Noch nie hat sich ein deutscher TV-Sender derart der Kreativität eines Einzelnen ausgeliefert. Knapp 16 Jahre lang füllt Stefan Raab das Showprogramm von ProSieben fast im Alleingang. Als er im Juni 2015 seinen Rückzug vom Fernsehen ankündigt, knickt die Aktie des börsennotierten Senders um 1,25 Prozent ein.
Proteste provoziert Stefan Raab in seiner Karriere ebenso reichlich wie er Fernseh- und Musikpreise einheimst. Lange wird er als dreist, platt und rücksichtslos gescholten. Aber Raab macht vor der Kamers nicht nur andere gekonnt zum Affen, sondern immer auch und vor allem sich selbst.
Großmaul von Viva und "TV Total"
Der gelernte Metzger, 1966 in Köln geboren, gründet Anfang der 1990er Jahre ein eigenes Musiklabel. Raab komponiert Jingles und produziert andere Künstler. Beim Sender Viva bekommt er 1993 erstmals eine Bühne für seine große Klappe, die das Multitalent weidlich nutzt.

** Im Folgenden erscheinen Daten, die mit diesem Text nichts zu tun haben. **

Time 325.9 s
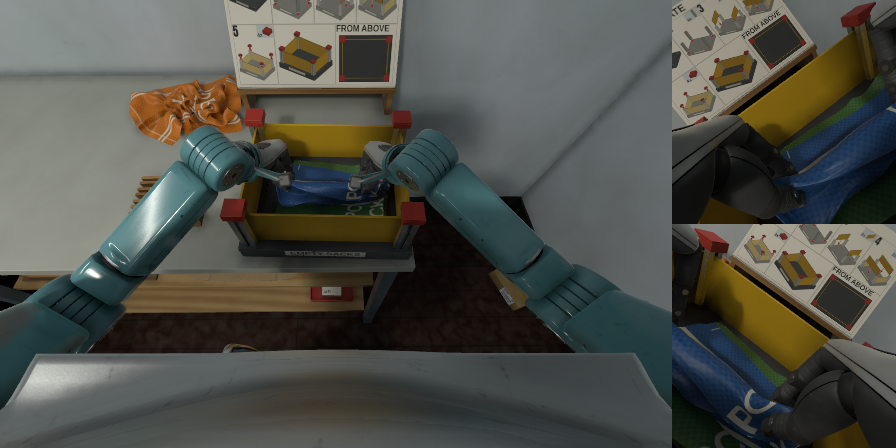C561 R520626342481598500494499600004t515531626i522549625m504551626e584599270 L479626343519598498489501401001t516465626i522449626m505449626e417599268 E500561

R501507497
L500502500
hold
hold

Nach sechs Jahren "Vivasion" eröffnet Raab bei ProSieben seinen Gag- und Musikladen "TV total", in dem er genüsslich die Pannen anderer auskostet. Stars wie Chuck Berry, James Brown und Will Smith verführt er mit Chuzpe und Ukulele zu einzigartigen Interviews.
Raab erobert den ESC
Stefan Raab wird zum Dukatenesel für ProSieben. Er kreiert am laufenden Band mehr als 20 Showformate wie die "Wok-WM", Stockcar-Rennen, Turmspringen, Pokernächte und natürlich "Schlag den Raab". Die Show mit ihm als Kampfschwein wird in 18 Länder verkauft und bringt Raab 2011 einen Fünfjahresvertrag über 185 Millionen Euro ein.
"Ich mach nicht aus Scheiße Gold, da steckt schon Substanz dahinter", sagt Raab, als er 2010 mit Lena den Eurovision Song Contest gewinnt. Zuvor hat er Guildo Horn und sich selbst in den Top-Ten des ESC platziert, danach auch noch Max Mutzke. Mit dem hippen "Hier kommt die Maus" landet Raab einen Hit bei Jung und Alt.
Privatleben abgeschottet
Die selbst ernannte "Killerplauze", lässt sich von Boxerin Regina Halmich aufs Maul hauen, schüttelt erfolgreiche Gaga-Hits scheinbar aus dem Ärmel und produziert Polit-Talks fürs junge Publikum. Doch am 19. Dezember 2015 macht der Multikönner seine Ankündigung tatsächlich wahr.
Nach der 55. Ausgabe von "Schlag den Raab" verschwindet Deutschlands außergewöhnlichster Entertainer von der Mattscheibe und ward nicht mehr gesehen. Hinter den Kulissen aber und hinter den blickdichten Mauern, die er um sein Privatleben errichtet hat, ist Stefan Raab als Produzent von TV-Shows weiter höchst aktiv.